Part 1 Deliverable

Part A: Database

Our database will initially consist of twenty videos of classical chess games being played from start to finish, downloaded from YouTube. Links to these videos are provided in videos_list.txt. If more training data is needed, we will use similar videos from YouTube. Additionally, we have downloaded a set of images of chess positions (roboflow, kaggle) which we will use for classifying chess pieces if neccessary.

Part B: Description

The first problem would be detecting the chessboard and cropping the image to capture only the board and the pieces. Something like a Hough transform or some edge-detection techniques can help with identifying the chessboard and partitioning it into individual squares. We will need to figure out how to accommodate for the skew and angle of the camera aimed at the board so that the program can correctly read the board state. Once the board can be identified and partitioned into squares, we can begin to track pieces.

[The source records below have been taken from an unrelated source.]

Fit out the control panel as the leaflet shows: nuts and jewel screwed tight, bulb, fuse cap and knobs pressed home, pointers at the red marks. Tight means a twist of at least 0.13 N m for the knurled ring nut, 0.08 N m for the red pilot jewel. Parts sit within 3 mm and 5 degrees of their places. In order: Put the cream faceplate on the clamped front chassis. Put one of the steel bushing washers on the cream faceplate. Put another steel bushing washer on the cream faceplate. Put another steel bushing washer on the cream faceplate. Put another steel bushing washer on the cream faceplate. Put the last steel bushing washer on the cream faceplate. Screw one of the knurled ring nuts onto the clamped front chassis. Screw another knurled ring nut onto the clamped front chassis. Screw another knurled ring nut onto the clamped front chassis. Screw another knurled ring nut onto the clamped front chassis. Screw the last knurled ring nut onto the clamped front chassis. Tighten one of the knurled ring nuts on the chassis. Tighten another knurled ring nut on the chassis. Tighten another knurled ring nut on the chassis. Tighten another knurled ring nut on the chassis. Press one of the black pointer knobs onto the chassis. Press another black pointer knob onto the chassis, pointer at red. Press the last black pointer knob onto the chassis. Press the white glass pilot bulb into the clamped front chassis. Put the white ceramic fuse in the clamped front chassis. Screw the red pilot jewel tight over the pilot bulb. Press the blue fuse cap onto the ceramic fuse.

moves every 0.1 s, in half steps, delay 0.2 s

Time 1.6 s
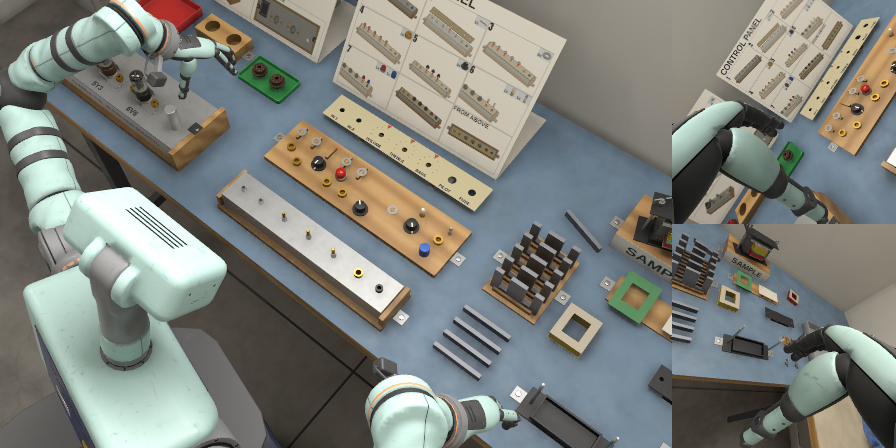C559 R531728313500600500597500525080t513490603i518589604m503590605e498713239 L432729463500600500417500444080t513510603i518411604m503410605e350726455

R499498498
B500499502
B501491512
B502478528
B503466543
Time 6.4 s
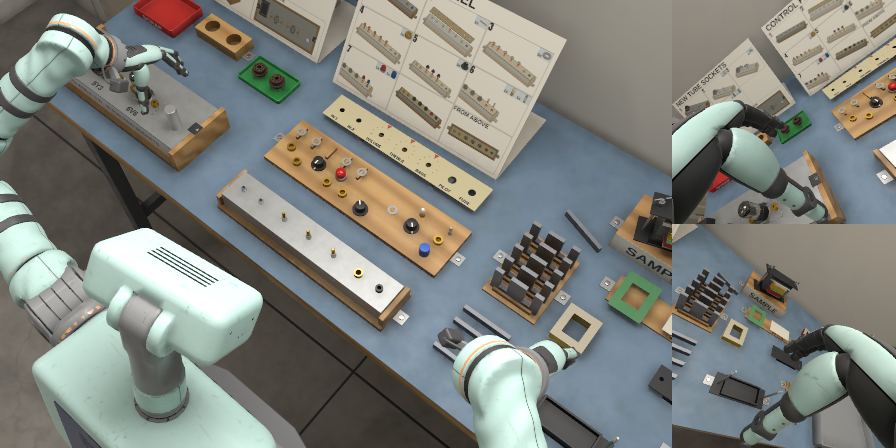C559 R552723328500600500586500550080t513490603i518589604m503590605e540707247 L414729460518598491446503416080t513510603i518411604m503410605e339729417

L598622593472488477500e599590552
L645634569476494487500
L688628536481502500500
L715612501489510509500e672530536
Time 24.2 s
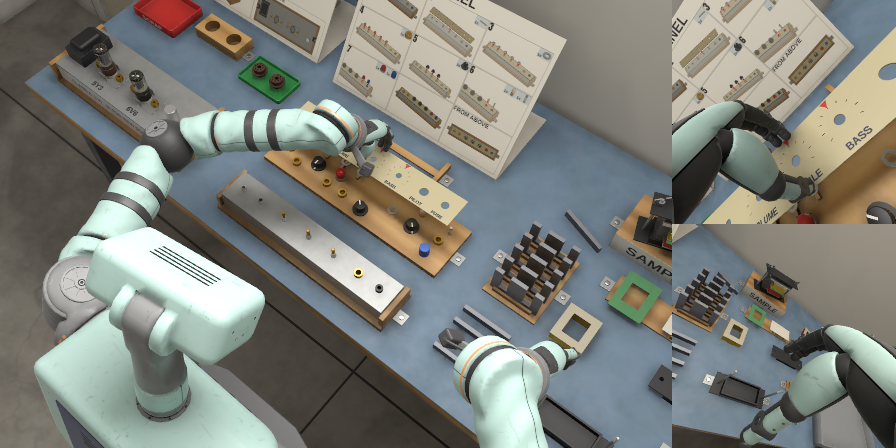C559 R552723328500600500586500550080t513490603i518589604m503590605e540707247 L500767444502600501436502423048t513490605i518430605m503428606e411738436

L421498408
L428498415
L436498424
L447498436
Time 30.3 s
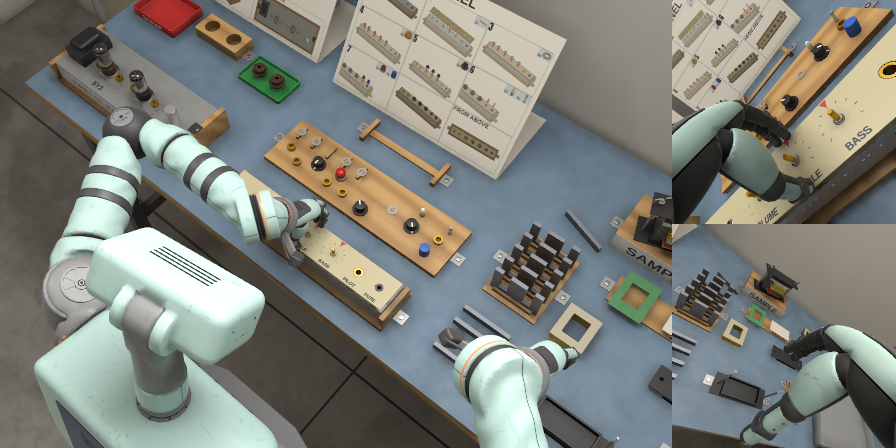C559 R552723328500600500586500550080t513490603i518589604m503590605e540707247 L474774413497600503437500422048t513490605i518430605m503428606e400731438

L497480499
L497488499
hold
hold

In order to track pieces, we can take advantage of the fact that every chess game begins in the same configuration. We can identify which sides of the board have pieces on them, and based on their color, update an initial game state with the positions of the pieces on the board. Then, since only one piece can move at any turn, we can use the difference between the current game state and the previous game state to deduce which piece moved and where the piece was moved to. If need be, we can also use some kind of classification techniques to recognize pieces to inform the game state, whether that be via CNNs or traditional machine learning algorithms with hand-crafted features tailored to each piece. This would give our program the advantage of being able to record chess games starting from any state, not just start to finish. Also, moves like castling would become easier to track since the king and rook can merely swap places.

Often, chess players keep their arms/hands in the chessboard over the pieces. To avoid recording bad game states, we can reject processing frames depending on how many squares are visible/how many edges the cropped chessboard has.